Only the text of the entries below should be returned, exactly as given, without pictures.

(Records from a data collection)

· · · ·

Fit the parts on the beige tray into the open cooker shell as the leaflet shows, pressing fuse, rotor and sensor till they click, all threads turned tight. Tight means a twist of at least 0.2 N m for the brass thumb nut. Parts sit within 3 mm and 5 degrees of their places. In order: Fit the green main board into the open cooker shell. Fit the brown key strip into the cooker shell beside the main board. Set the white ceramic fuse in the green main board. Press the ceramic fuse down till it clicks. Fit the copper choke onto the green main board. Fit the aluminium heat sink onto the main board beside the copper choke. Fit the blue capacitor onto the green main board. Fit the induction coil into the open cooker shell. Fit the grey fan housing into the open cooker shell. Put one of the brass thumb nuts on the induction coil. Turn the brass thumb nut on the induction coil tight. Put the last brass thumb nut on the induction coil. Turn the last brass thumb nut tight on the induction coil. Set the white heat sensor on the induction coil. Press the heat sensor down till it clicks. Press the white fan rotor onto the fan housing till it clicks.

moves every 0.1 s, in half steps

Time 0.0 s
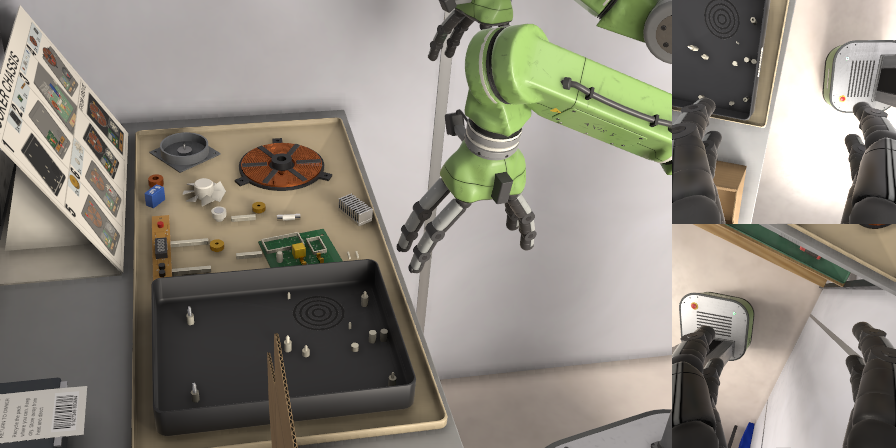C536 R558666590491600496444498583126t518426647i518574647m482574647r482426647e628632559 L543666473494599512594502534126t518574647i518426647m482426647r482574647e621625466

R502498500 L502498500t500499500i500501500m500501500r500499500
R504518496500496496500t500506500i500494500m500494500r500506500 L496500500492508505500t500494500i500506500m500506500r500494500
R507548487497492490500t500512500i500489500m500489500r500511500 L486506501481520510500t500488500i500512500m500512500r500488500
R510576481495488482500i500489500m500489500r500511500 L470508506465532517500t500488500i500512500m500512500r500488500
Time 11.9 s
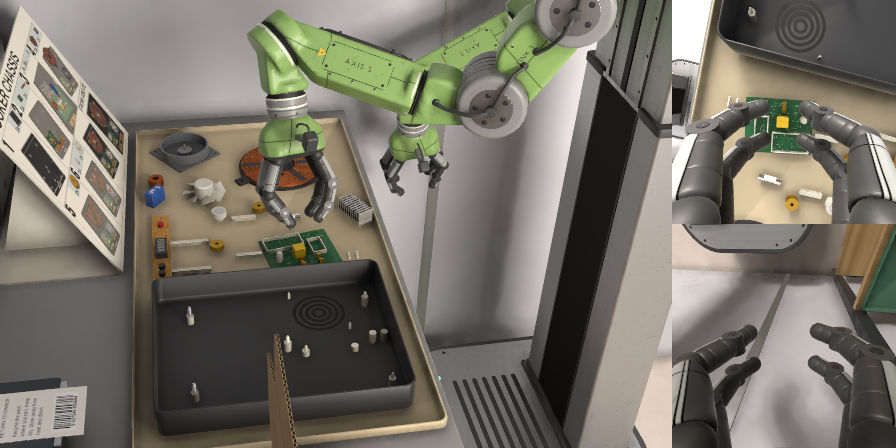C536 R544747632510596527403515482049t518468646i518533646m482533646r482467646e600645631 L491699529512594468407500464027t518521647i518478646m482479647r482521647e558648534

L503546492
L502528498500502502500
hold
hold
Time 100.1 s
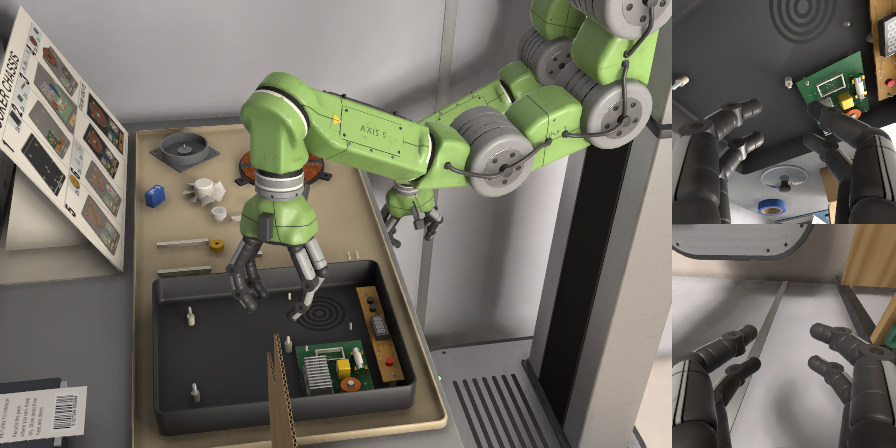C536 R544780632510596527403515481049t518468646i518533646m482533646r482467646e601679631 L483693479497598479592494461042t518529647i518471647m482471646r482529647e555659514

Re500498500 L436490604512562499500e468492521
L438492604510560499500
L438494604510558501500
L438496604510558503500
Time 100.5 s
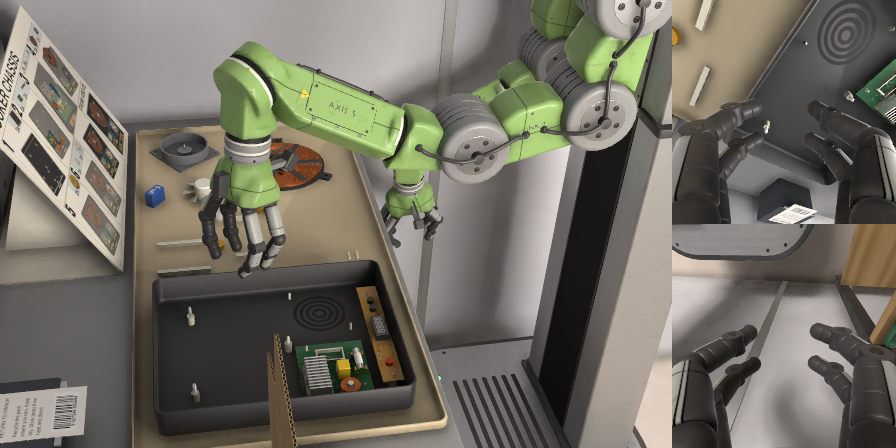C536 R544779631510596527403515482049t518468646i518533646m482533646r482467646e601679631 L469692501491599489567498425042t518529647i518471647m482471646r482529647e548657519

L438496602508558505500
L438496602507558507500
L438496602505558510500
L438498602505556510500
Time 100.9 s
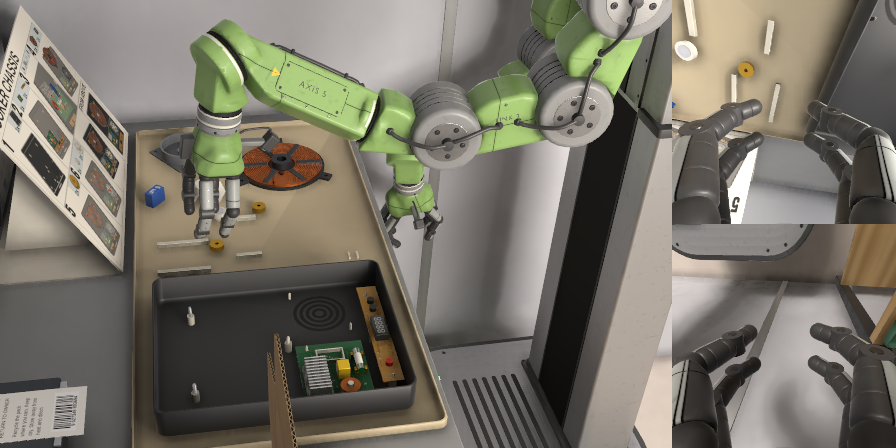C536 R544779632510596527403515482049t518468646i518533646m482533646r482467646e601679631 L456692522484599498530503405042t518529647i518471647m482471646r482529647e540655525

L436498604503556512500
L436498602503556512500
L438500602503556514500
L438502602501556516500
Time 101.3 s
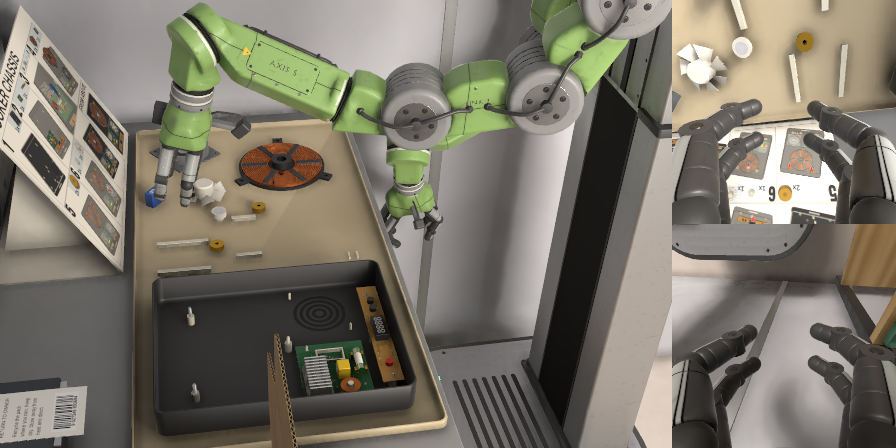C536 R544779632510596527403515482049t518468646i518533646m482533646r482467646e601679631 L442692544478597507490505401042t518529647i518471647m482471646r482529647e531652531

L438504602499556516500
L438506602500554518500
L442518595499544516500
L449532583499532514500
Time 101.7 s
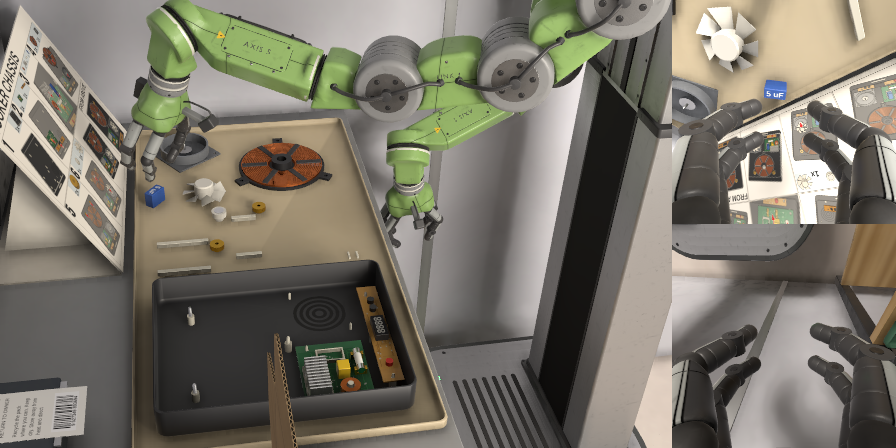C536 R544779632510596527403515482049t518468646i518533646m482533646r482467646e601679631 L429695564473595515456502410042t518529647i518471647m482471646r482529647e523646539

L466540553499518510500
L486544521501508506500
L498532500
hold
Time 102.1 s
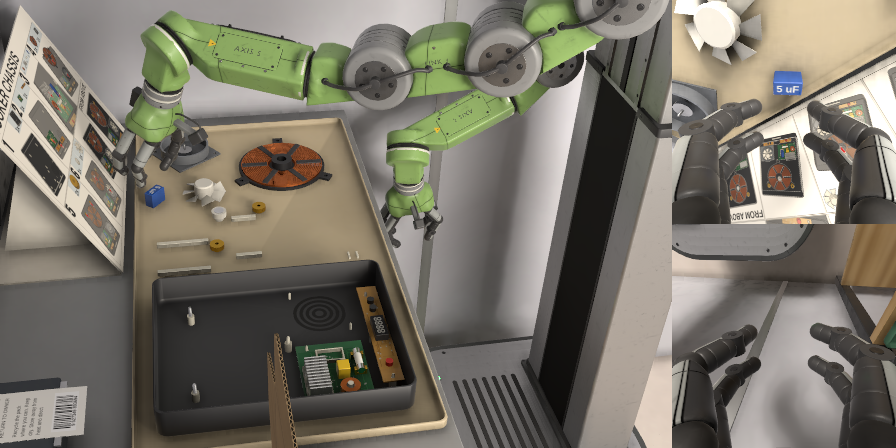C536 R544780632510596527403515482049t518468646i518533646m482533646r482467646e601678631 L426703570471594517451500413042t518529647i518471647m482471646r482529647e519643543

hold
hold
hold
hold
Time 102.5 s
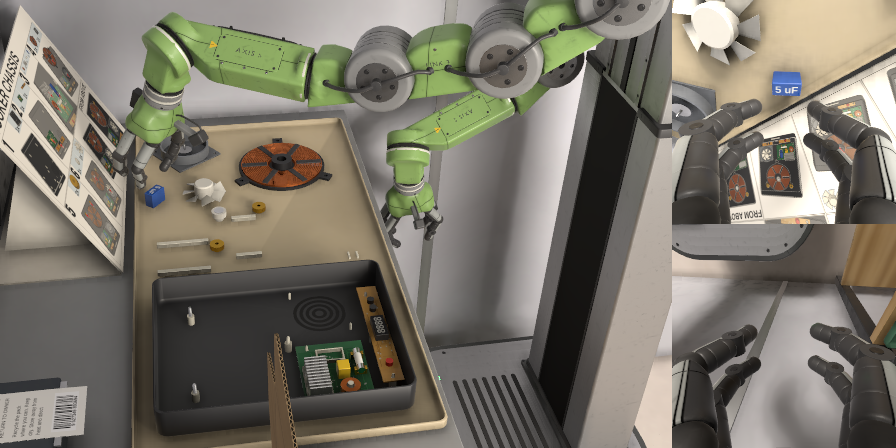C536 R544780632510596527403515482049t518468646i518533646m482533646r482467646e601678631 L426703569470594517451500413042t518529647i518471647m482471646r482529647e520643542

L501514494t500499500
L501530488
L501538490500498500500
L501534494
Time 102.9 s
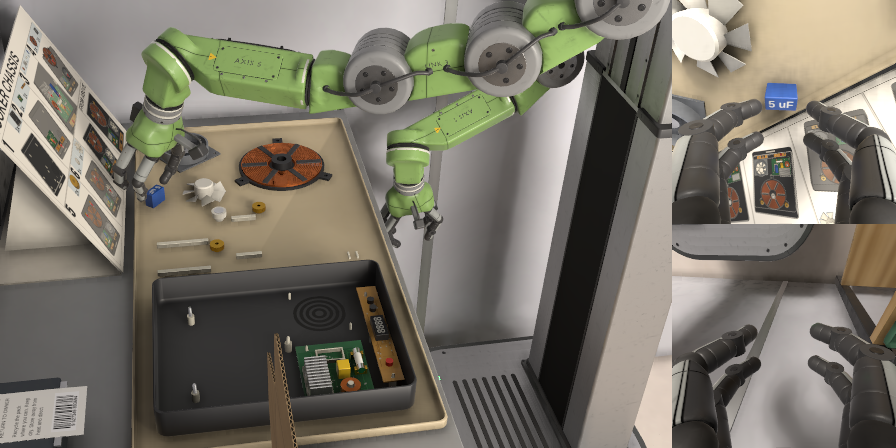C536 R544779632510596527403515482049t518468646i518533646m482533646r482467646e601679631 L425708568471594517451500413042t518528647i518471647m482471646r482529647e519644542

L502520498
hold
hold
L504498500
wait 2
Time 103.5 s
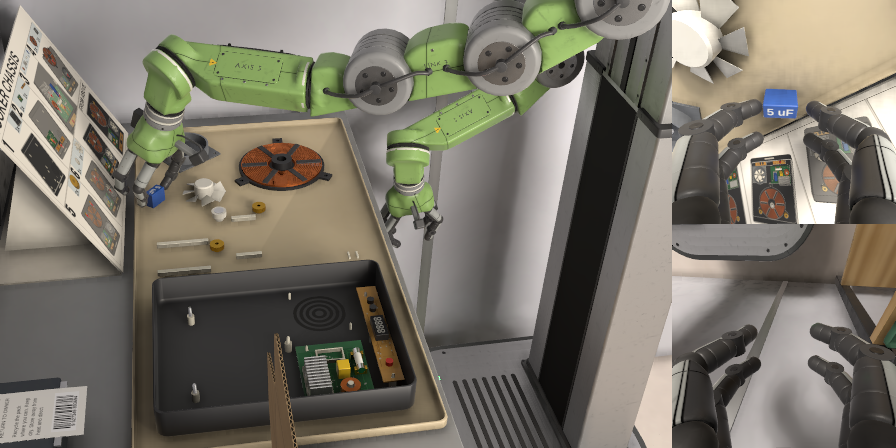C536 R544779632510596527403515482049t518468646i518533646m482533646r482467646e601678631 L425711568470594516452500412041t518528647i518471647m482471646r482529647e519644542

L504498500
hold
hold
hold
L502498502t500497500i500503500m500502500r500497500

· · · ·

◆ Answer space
Fit the parts on the beige tray into the open cooker shell as the leaflet shows, pressing fuse, rotor and sensor till they click, all threads turned tight. Tight means a twist of at least 0.2 N m for the brass thumb nut. Parts sit within 3 mm and 5 degrees of their places. In order: Fit the green main board into the open cooker shell. Fit the brown key strip into the cooker shell beside the main board. Set the white ceramic fuse in the green main board. Press the ceramic fuse down till it clicks. Fit the copper choke onto the green main board. Fit the aluminium heat sink onto the main board beside the copper choke. Fit the blue capacitor onto the green main board. Fit the induction coil into the open cooker shell. Fit the grey fan housing into the open cooker shell. Put one of the brass thumb nuts on the induction coil. Turn the brass thumb nut on the induction coil tight. Put the last brass thumb nut on the induction coil. Turn the last brass thumb nut tight on the induction coil. Set the white heat sensor on the induction coil. Press the heat sensor down till it clicks. Press the white fan rotor onto the fan housing till it clicks.

moves every 0.1 s, in half steps

Time 0.0 s
C536 R558666590491600496444498583126t518426647i518574647m482574647r482426647e628632559 L543666473494599512594502534126t518574647i518426647m482426647r482574647e621625466

R502498500 L502498500t500499500i500501500m500501500r500499500
R504518496500496496500t500506500i500494500m500494500r500506500 L496500500492508505500t500494500i500506500m500506500r500494500
R507548487497492490500t500512500i500489500m500489500r500511500 L486506501481520510500t500488500i500512500m500512500r500488500
R510576481495488482500i500489500m500489500r500511500 L470508506465532517500t500488500i500512500m500512500r500488500
Time 11.9 s
C536 R544747632510596527403515482049t518468646i518533646m482533646r482467646e600645631 L491699529512594468407500464027t518521647i518478646m482479647r482521647e558648534

L503546492
L502528498500502502500
hold
hold
Time 100.1 s
C536 R544780632510596527403515481049t518468646i518533646m482533646r482467646e601679631 L483693479497598479592494461042t518529647i518471647m482471646r482529647e555659514

Re500498500 L436490604512562499500e468492521
L438492604510560499500
L438494604510558501500
L438496604510558503500
Time 100.5 s
C536 R544779631510596527403515482049t518468646i518533646m482533646r482467646e601679631 L469692501491599489567498425042t518529647i518471647m482471646r482529647e548657519

L438496602508558505500
L438496602507558507500
L438496602505558510500
L438498602505556510500
Time 100.9 s
C536 R544779632510596527403515482049t518468646i518533646m482533646r482467646e601679631 L456692522484599498530503405042t518529647i518471647m482471646r482529647e540655525

L436498604503556512500
L436498602503556512500
L438500602503556514500
L438502602501556516500
Time 101.3 s
C536 R544779632510596527403515482049t518468646i518533646m482533646r482467646e601679631 L442692544478597507490505401042t518529647i518471647m482471646r482529647e531652531

L438504602499556516500
L438506602500554518500
L442518595499544516500
L449532583499532514500
Time 101.7 s
C536 R544779632510596527403515482049t518468646i518533646m482533646r482467646e601679631 L429695564473595515456502410042t518529647i518471647m482471646r482529647e523646539

L466540553499518510500
L486544521501508506500
L498532500
hold
Time 102.1 s
C536 R544780632510596527403515482049t518468646i518533646m482533646r482467646e601678631 L426703570471594517451500413042t518529647i518471647m482471646r482529647e519643543

hold
hold
hold
hold
Time 102.5 s
C536 R544780632510596527403515482049t518468646i518533646m482533646r482467646e601678631 L426703569470594517451500413042t518529647i518471647m482471646r482529647e520643542

L501514494t500499500
L501530488
L501538490500498500500
L501534494
Time 102.9 s
C536 R544779632510596527403515482049t518468646i518533646m482533646r482467646e601679631 L425708568471594517451500413042t518528647i518471647m482471646r482529647e519644542

L502520498
hold
hold
L504498500
wait 2
Time 103.5 s
C536 R544779632510596527403515482049t518468646i518533646m482533646r482467646e601678631 L425711568470594516452500412041t518528647i518471647m482471646r482529647e519644542

L504498500
hold
hold
hold
L502498502t500497500i500503500m500502500r500497500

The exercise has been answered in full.